И тогда женщина опустила глаза. Она подалась назад и встала из-за стола, опираясь на спинку стула. Окинула взглядом помещение, словно только что осознав — внезапно — где она находится. Продавец билетов по-прежнему сидел: он ломал себе пальцы рук, но в остальном был совершенно неподвижен.

В глубине зала музыканты перешли на старые песни. Кто-то принялся танцевать.

Они оставались вдвоем, в молчании.

Затем женщина поведала про некий праздник, много лет тому назад, когда ее пригласил на танец известный тенор. Он был уже стар, негромко говорила она, но двигался с необычайной легкостью и, прежде чем стихла музыка, успел сказать, что по манере женщины танцевать можно прочесть ее судьбу. И еще, что для нее это словно было тяжким грехом — так она танцевала.

Женщина засмеялась и оглянулась вокруг.

Затем она поведала кое-что другое. Тот вечер в Мату Ружу. Когда она увидела, как приоткрывается дверь в подвал, то не испытала страха. Она повернулась — рассмотреть лицо того парня, и все представлялось ей обыкновенным, даже слишком. В некотором роде ей пришлось по сердцу то, что происходило. А потом он закрыл дверь, и тогда наступил страх, величайший страх в ее жизни, густеет сумрак, шум отодвигаемых корзин отдается в голове, шаги парня удаляются. Ей стало ясно: она пропала. И этот ужас отныне всегда был с нею. После короткой паузы она прибавила, что детское сознание — странная штука. В тот момент — так звучала ее речь — мне хотелось одного: чтобы тот парень забрал меня с собой.

Затем она вновь начала насчет детей и страха, но продавец билетов больше не слушал. Он пытался подобрать нужные слова и сказать женщине то, что ему так хотелось сказать. Например, что когда тем вечером он смотрел на нее, сжавшуюся в комочек в углу, такую правильную и безупречную — цельную, — то обрел умиротворенность, которую больше не находил никогда, или, вернее, очень редко, созерцая пейзаж или выдерживая взгляд животного. Он желал точно описать это чувство, но знал, что слова умиротворенность мало, и, однако, на ум ему не приходило ничего другого, разве только мысль, что он оказался тогда перед чем-то, задуманным как бесконечно совершенное. Как уже не раз в прошлом, он ощутил, насколько трудно дать название всему, что случилось с ним на войне, — будто действовало некое колдовство: те, кто пережил это, не могли ничего рассказать, а те, кто умел рассказывать, этого не переживали. Он перевел глаза на женщину и увидел ее говорящей, но так и не расслышал что: мысли снова умчали его прочь, а он слишком устал и не мог им сопротивляться. Он по-прежнему сидел, откинувшись на спинку, и не делал ничего, пока не принялся плакать — не стыдясь, не закрывая ладонями лицо, даже не стремясь стереть с него плаксивую гримасу, а слезы текли до воротника рубашки по шее, белой и плохо выбритой, как у всех стариков мира.

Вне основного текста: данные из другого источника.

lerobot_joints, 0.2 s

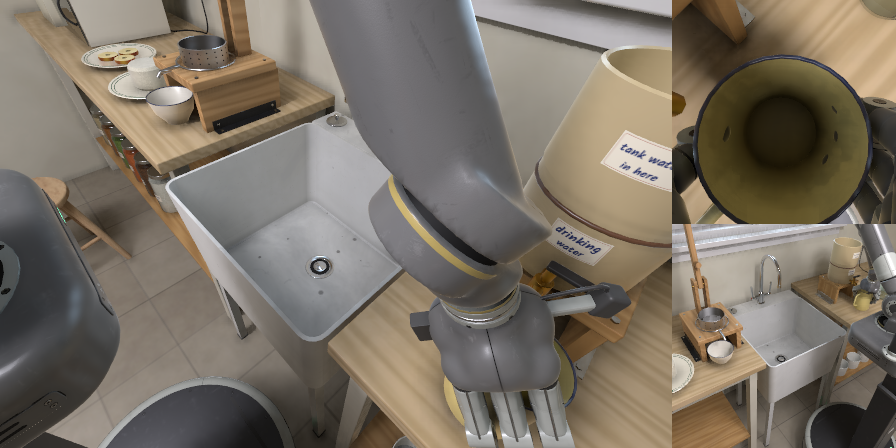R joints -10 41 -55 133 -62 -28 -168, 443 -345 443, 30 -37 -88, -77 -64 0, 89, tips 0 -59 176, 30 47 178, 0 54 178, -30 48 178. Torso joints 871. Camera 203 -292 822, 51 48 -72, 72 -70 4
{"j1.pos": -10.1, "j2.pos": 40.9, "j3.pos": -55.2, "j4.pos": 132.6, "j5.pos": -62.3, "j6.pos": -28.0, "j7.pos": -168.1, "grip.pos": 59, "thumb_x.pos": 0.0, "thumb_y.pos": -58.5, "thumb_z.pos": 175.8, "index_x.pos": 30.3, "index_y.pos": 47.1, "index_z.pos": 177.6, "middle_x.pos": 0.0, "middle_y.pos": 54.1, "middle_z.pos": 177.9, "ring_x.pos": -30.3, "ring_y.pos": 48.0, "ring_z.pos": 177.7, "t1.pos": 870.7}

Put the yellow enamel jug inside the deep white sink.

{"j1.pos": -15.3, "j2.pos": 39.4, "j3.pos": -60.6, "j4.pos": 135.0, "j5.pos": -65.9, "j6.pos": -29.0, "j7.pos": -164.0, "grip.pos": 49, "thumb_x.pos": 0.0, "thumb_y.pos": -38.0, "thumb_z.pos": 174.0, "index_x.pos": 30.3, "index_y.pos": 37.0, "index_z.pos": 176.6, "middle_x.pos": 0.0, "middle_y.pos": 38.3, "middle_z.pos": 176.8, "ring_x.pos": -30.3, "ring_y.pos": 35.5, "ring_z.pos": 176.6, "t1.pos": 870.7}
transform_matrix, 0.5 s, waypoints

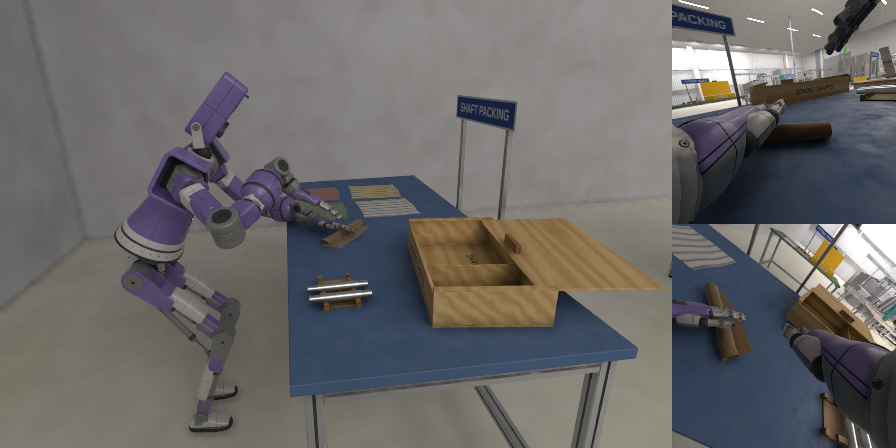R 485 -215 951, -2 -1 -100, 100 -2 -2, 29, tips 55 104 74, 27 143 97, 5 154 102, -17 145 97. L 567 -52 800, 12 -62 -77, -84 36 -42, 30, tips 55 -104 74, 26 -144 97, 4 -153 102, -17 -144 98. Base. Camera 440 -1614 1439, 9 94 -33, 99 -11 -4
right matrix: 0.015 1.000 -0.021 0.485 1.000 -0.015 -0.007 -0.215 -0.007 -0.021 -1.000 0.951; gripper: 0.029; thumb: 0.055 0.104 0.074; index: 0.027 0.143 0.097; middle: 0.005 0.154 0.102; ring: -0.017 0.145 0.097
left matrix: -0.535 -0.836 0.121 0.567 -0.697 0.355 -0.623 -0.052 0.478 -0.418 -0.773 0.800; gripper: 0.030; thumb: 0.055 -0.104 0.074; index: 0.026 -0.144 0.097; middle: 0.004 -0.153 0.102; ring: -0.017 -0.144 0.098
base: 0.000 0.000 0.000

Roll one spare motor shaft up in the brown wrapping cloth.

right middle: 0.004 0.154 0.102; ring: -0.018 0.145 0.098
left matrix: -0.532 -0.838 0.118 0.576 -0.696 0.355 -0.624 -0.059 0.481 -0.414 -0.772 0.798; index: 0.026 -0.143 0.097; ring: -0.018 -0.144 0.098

Женщина прервалась. Она не сразу заметила, что продавец плачет, и теперь не очень понимала, как быть. Потом слегка склонилась над столом и вполголоса что-то пробормотала. И, обернувшись безотчетно к остальным столикам, увидела, что двое молодых людей недалеко от них смотрят на старика, и один смеется. Он прокричала им что-то. И когда насмешник повернулся к ней, посмотрела ему прямо в глаза, сказав:

— Подонок.

После чего налила вина продавцу билетов и придвинулась к нему ближе. Больше она ничего не говорила. Снова откинулась на спинку стула. Продавец плакал не переставая. Женщина временами кидала злобные взгляды вокруг себя: так делают самки животных перед норой, где спрятаны их дети.



***



— Кто эти двое? — спросила хозяйка заведения из-за стойки.

Официант понял, что речь идет о двух стариках за дальним столиком.

— Все в порядке.

— Ты их знаешь?

— Нет.

— Старик вроде плачет.

— Я вижу.

— А они, случаем, не напились?

— Нет, все в порядке.

— Слушай, ты должен подойти и…

По мнению официанта, плакать в кафе никому не возбранялось. Но он не возразил ничего. У него был чудной акцент. Он поставил на стойку три пустых стакана и пошел в зал.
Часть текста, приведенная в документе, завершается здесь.